3 000 € et 30 000 € pour le même site : les deux devis sont honnêtes
L'écart ne s'explique pas par la marge. Il s'explique par ce que chaque devis inclut, et surtout par ce qu'aucun des deux n'écrit.
Deux propositions pour le même besoin, un rapport de un à dix. Le réflexe est de suspecter une marge abusive d’un côté ou de l’incompétence de l’autre.
Les deux peuvent décrire un travail réel. Elles ne décrivent simplement pas le même.
Ce qui n’est presque jamais écrit
Le contenu. Rédiger les textes, obtenir les photos, structurer l’information représente souvent plus de temps que le développement. Un devis bas suppose que le client fournit tout, prêt à intégrer. Ce n’est presque jamais le cas, et la découverte se fait en cours de projet.
La reprise de l’existant. Récupérer huit cents pages, les trier, rediriger les anciennes adresses. Absent d’un devis bas, ce poste réapparaît en avenant.
Les allers-retours. Deux séries de retours ou illimitées ne coûtent pas la même chose. Le nombre est rarement précisé, et c’est la première source de litige.
La recette et les corrections après mise en ligne. Incluses pendant trois mois, ou facturées au ticket.
La maintenance. Mises à jour de sécurité, sauvegardes, supervision. Un site livré sans maintenance est un site qui se dégradera, et cette ligne absente est la plus coûteuse à terme.
Ce qui distingue vraiment les deux propositions
Un devis bas repose généralement sur un thème existant, adapté. C’est légitime, rapide, et cela convient à beaucoup de besoins. La contrepartie : la structure est celle du thème, les performances sont celles du thème, et les modifications profondes sont chères ou impossibles.
Un devis élevé implique une conception spécifique : arborescence, maquettes, développement. Cela se justifie quand le site porte une part de l’activité — pas quand il sert de carte de visite.
Les questions qui font apparaître l’écart
À poser aux deux, par écrit :
- Qui rédige les contenus, et combien de pages sont comprises ?
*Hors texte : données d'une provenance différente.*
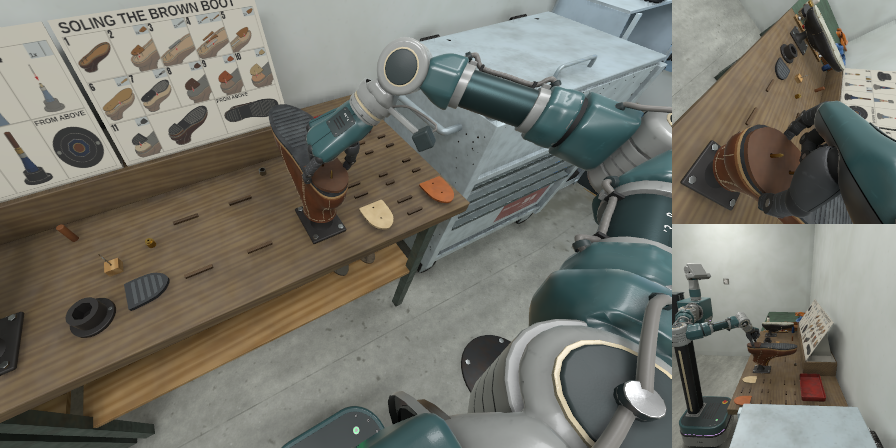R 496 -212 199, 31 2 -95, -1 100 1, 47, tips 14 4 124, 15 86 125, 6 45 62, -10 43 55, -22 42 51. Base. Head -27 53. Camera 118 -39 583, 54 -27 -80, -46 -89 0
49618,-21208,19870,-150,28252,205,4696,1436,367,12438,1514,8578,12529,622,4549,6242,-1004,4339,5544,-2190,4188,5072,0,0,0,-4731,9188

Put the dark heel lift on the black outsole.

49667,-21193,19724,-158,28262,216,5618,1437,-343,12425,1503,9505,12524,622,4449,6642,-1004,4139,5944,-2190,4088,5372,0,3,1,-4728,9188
- Combien de séries de retours sont incluses avant livraison ?
- Que se passe-t-il après la mise en ligne, et pendant combien de temps ?
- Le code et les accès sont-ils remis, et le nom de domaine est-il à mon nom ?
- Sur quel socle le site est-il construit, et pourrai-je changer de prestataire ?
Les réponses ramènent les deux devis sur un périmètre comparable. L’écart se réduit considérablement — et le devis le moins cher n’est pas toujours celui qui semblait l’être.
Le vrai piège
Ce n’est pas le prix élevé : c’est le devis bas qui masque des postes réapparaissant en avenants non plafonnés. Un budget de 3 000 € devenu 11 000 € au fil des ajouts coûte plus cher qu’un devis à 9 000 € annoncé d’emblée — et il aura généré trois mois de tension en prime.